L'Ademe chiffre par ailleurs à 800 le nombre d'emplois liés à la dépollution induits par ces opérations. Auxquels il faut ajouter 13.000 emplois dans le secteur de la construction, 60.000 dans les locaux d'activité prévus sur ces zones (dont une part résulte toutefois de transferts), et de 3.000 à 7.600 emplois préservés sur les terres agricoles non artificialisées du fait de la reconversion des friches. L'établissement public met également en avant les retombées fiscales pour les collectivités, qu'il chiffre à près de 40 M€/an liés aux logements et 120 M€/an aux entreprises.

En ce qui concerne les impacts environnementaux, le processus de reconversion permet d'éviter, sur tout le cycle de vie d'un projet de construction, de 50 à 75 % des impacts par rapport à un scénario d'étalement urbain, rapporte l'Ademe en s'appuyant sur la bibliographie scientifique.

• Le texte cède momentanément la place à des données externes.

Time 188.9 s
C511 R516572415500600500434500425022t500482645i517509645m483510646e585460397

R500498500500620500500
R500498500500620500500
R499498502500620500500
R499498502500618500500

Un bilan plutôt satisfaisant qui pousse cette dernière à lancer pour 2019 un nouvel appel à projets intégrant le retour d'expérience en terme de ciblage des aides, de modalités de sélection des projets et de suivi des opérations. Mais qui prend aussi en compte les nouvelles opportunités de reconversion des friches pour des usages alternatifs tels que la renaturation des villes, la création de continuités écologiques, la restauration de la biodiversité ou encore la production d'énergie renouvelable.